Since this nadir of ironic detachment, a few artists in recent years have reclaimed the sunset, but mostly as another jab at its overwrought and overused pictorial beauty. While they seem to know sunsets are a cheap ploy, you can see beneath their smartish games an actual affection. Anne Collier’s Studio Sunset (2007) isn’t a sunset but a photograph of a poster of a sunset. In Lisa Oppenheim’s The Sun is Always Setting Somewhere Else (2006), the artist takes a series of photographs (pulled together into a 35 mm slide show) of sunsets with postcards of sunsets covering the real thing. Real romantic engagement with sunsets in art feels almost impossible, always mediated by other images we’ve seen of sunsets, as if we can’t even see without some previous emotional manipulation coloring our eyes. Walking through the sands along the cliffs of Point Dume recently, one of my companions said, “This beach is so beautiful, it’s like a tampon commercial.”

David Horwitz’s snapshots feel quite unabashedly romantic, even though they exist as images he tried to illicitly slip into Wikipedia as pictures of himself watching sunsets along California beaches. Its title Public Access (2011-14) comes from both the California state law that all beaches up to tideline must be accessible to the public as well as Wikipedia’s rules and presumptions about the nature of free images (and the anger of its editors at feeling pranked by Horwitz, their community wiping the record of his images).

It’s hard to find a work by Friedrich Kunath that isn’t a sunsetty smear bordering on tie-die love-in. But like Horwtiz, Kunath’s heartfelt and almost unpolluted romance can’t exist without the whisper of a joke. Whether pinching the setting sun along a beach between his fingers; or in two paintings with bludgeoned skies, he scrawled across one, “Fuck it, I love you” and the other “I need to be more romantic.” In one re-appropriated photograph, the jet-plane taking off into the burnt-orange of the setting sun, instead of Pan-Am or whatever, reads simply Problems. Kunath can’t look at the California sky at the end of the day without honest and earnest emotion, but also a grin. Even the brilliant and caustic Mike Kelley couldn’t help but mimic a schmaltzy album cover for the cover of his book Day is Done (2007), the original inspiration appearing in his print Double Sunset from 2005. The book cover is completed with nary a knowing sneer. The artist stands in shadow, the sun dips into the ocean behind him in the fading light. Day is done.

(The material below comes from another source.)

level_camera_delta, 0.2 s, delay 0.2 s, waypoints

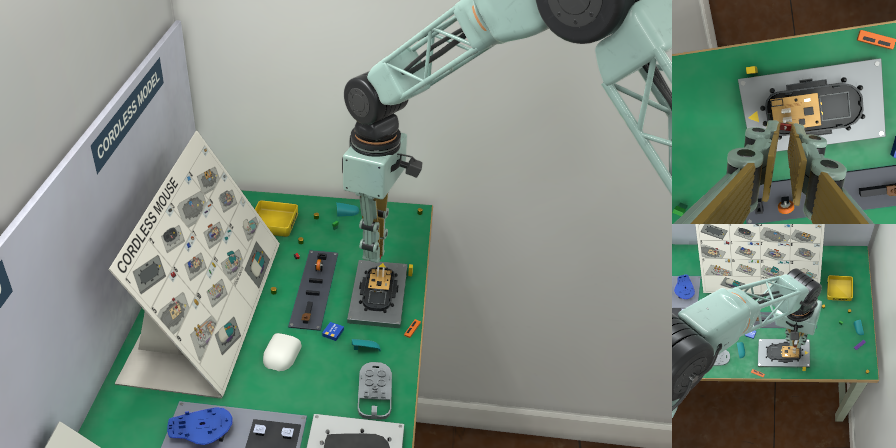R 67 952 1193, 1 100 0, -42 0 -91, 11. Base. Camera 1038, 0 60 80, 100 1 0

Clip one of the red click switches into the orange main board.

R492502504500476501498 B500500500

But I still land back at Ruscha. He could have been mocking the cheesy romance of LA boosterism or celebrating the magical colors of California sunsets, or both. The deadpan of his work allows for both readings. And this complexity is the true spirit of sunsets in our times. We project what we want so long as we know it’s both a manipulation and a beauty, a cheap trick and the truly sublime. Whether Ed’s cracking a dry joke or professing an honest affection, I can’t separate his work from the skies I see everyday. I love every sunset even as I know that the ease of its aesthetic will end up in the worst and most cynical commerce. I don’t let it get me down anymore. This feels generational. We all know how shitty capitalism can be, how someone will try to manhandle every authentic feeling for their own mean profit, but we find our own emotions and love and anguish for ourselves all the same. On the other side of cynicism, I’ve found romance.

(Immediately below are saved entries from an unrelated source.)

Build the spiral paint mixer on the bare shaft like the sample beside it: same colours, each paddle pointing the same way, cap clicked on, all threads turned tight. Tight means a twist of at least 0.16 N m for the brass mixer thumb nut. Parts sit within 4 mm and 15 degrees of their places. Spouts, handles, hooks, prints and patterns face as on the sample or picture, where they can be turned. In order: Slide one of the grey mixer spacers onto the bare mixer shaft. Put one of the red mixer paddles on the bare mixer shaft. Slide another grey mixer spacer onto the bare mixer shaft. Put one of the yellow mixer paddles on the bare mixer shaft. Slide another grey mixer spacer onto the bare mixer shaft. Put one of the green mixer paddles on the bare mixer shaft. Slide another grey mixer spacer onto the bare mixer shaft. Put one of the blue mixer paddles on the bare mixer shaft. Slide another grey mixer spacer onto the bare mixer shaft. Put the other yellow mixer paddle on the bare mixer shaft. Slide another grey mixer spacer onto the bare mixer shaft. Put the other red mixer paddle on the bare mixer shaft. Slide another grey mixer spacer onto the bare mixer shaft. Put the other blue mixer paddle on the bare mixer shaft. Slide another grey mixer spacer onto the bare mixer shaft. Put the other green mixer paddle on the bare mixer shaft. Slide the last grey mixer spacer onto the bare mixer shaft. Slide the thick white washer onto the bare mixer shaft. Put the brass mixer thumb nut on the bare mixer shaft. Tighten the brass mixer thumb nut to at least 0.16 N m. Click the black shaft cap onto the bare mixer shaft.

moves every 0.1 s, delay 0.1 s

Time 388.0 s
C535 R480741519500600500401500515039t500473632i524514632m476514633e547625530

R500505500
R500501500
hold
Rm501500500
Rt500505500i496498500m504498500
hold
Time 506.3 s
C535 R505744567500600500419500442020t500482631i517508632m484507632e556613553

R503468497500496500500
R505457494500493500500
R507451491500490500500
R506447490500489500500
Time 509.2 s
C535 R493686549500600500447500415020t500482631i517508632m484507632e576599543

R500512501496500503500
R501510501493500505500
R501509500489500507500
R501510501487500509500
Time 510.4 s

This is not some twee denial of a hard world. We find beauty and meaning on the other side of suffering and manipulation and despite it. I see it in art, mostly in LA, but I’m sure it exists elsewhere.I see it in Samara Golden’s heartstruck fifth-dimensional installations, a projected sun drops behind memories and mirrors. I see it in the quiet repetition of sunset photographs throughout rooms suffused with essential scents by Ginger Wolfe-Suarez. It only makes sense that here in the heart of the heart of profiteering entertainment, a generation finds the numbness fading away.

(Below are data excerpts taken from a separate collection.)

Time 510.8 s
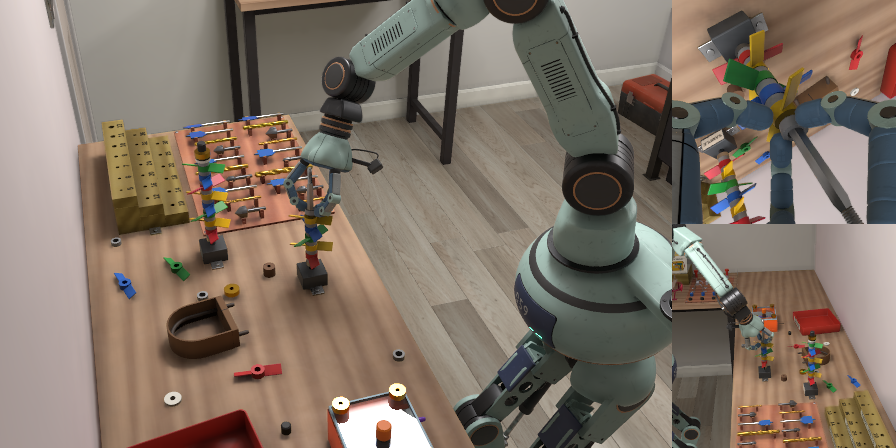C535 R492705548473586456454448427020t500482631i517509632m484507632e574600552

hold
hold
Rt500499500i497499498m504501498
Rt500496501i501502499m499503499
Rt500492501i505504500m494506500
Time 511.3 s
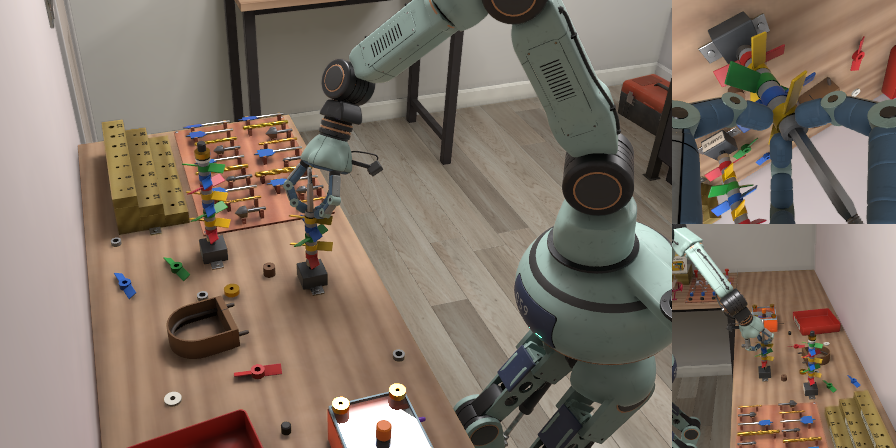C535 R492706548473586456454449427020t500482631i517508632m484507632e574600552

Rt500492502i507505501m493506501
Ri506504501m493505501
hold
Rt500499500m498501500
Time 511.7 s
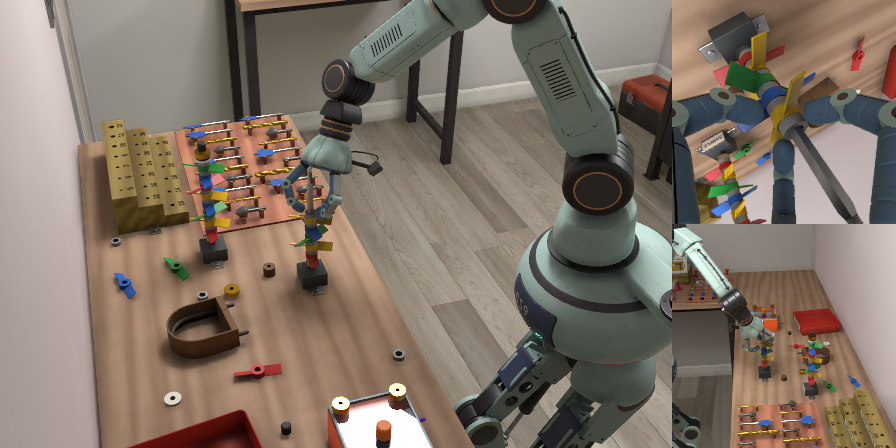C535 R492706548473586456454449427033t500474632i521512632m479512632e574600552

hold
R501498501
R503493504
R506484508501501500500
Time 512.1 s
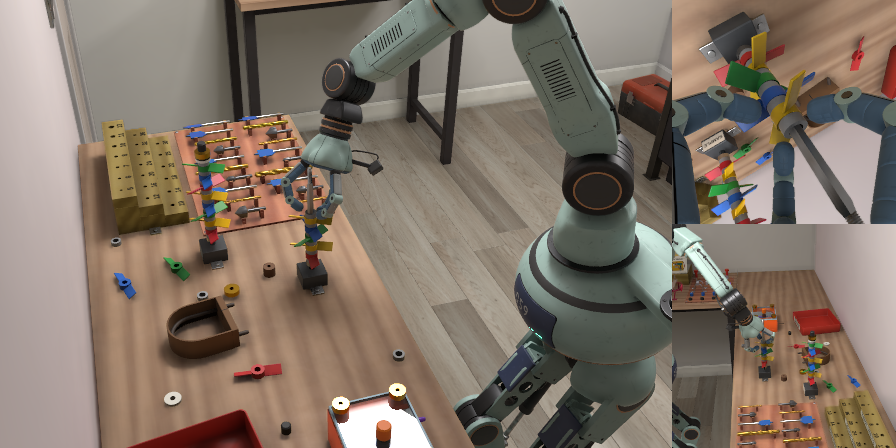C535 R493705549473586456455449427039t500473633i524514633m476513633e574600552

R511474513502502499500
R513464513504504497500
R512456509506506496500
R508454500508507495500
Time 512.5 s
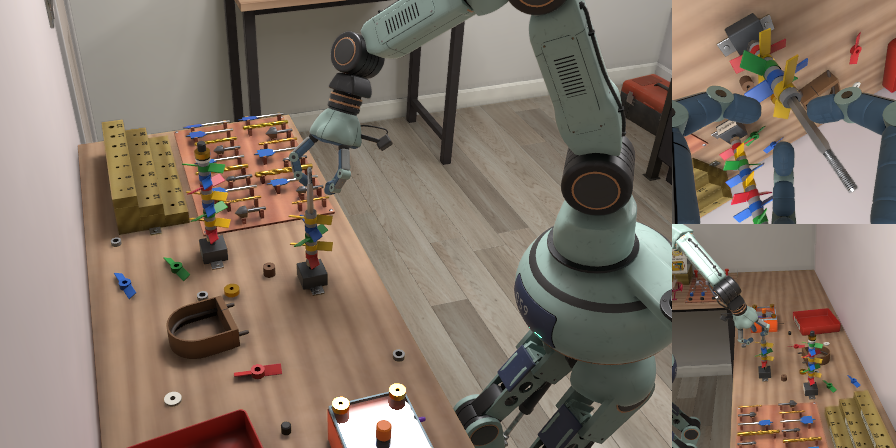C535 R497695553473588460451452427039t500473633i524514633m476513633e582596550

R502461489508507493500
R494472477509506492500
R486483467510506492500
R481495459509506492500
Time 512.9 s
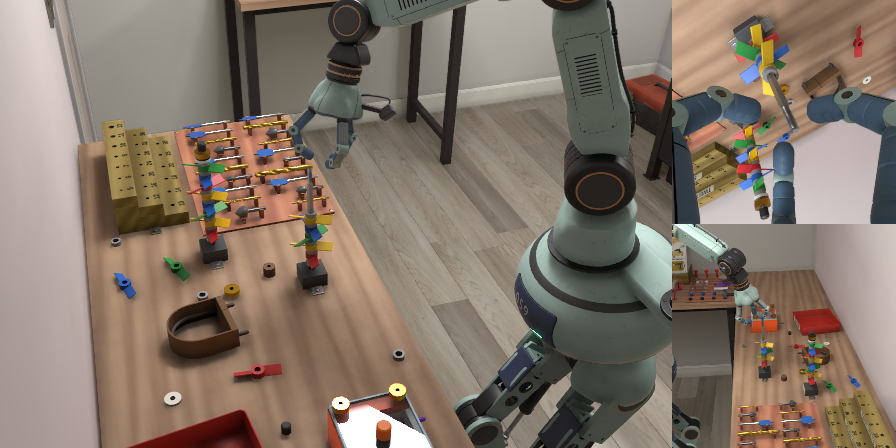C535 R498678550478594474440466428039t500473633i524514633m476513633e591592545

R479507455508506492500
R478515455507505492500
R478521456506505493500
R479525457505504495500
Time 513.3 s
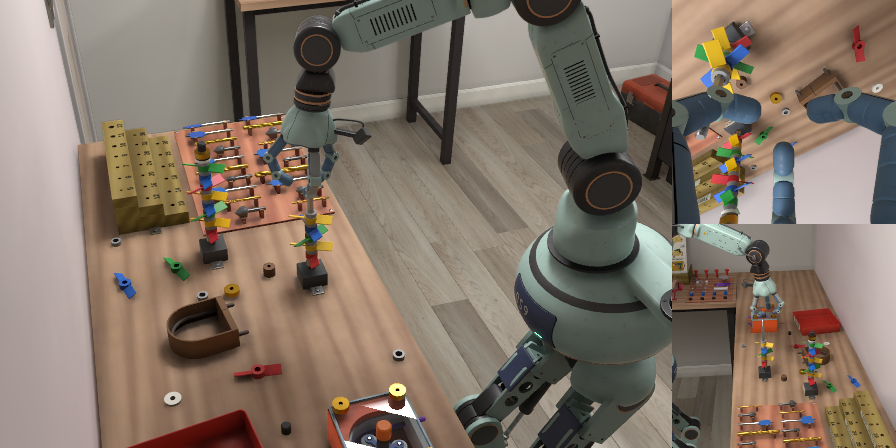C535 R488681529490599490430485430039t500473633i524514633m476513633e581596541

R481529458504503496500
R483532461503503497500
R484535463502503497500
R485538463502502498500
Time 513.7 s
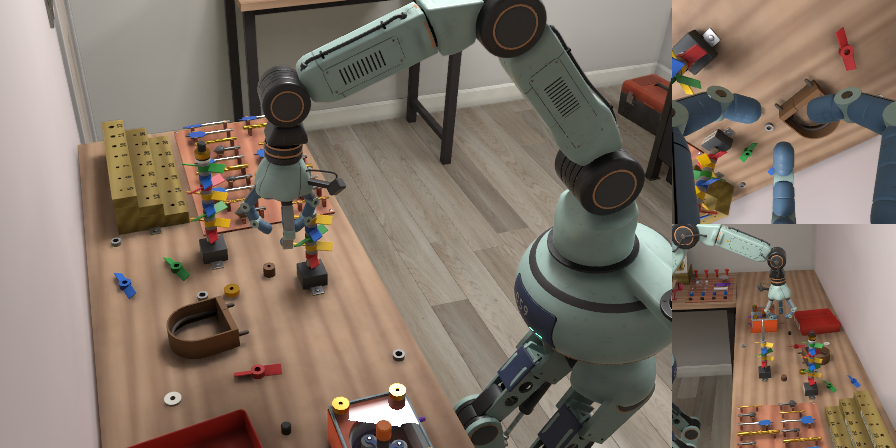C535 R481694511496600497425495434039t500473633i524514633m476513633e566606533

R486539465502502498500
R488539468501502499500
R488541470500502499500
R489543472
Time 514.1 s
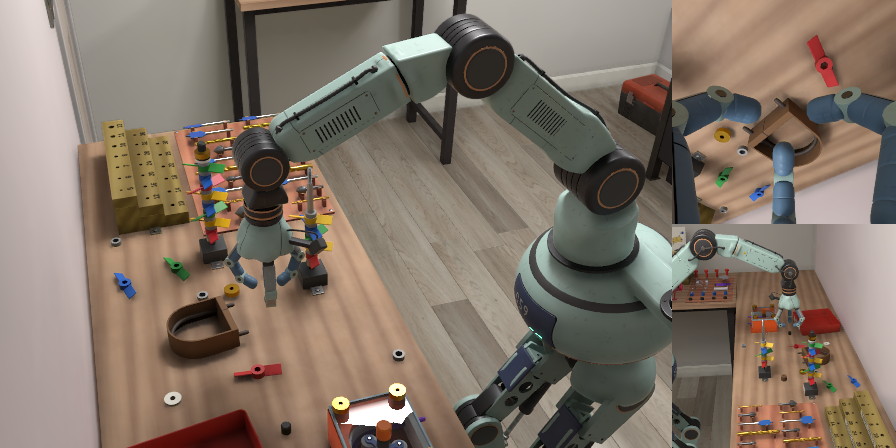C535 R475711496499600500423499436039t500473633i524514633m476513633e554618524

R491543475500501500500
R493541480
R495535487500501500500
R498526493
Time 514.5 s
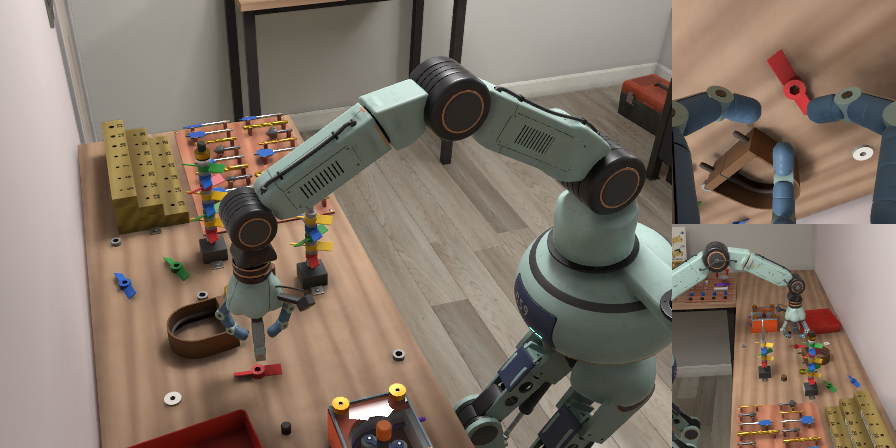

The sun dips behind the hills. You flick your wrist again and a new song comes on, its silvery synths dance and thrum. Stopped at a red light, you watch the big-bellied moon rise over Sunset Blvd. You can see every hard sea and scar in its soft glow, full of promise and permission. The light changes to green. Your eyes shift back to the traffic and you drive on into the Los Angeles night.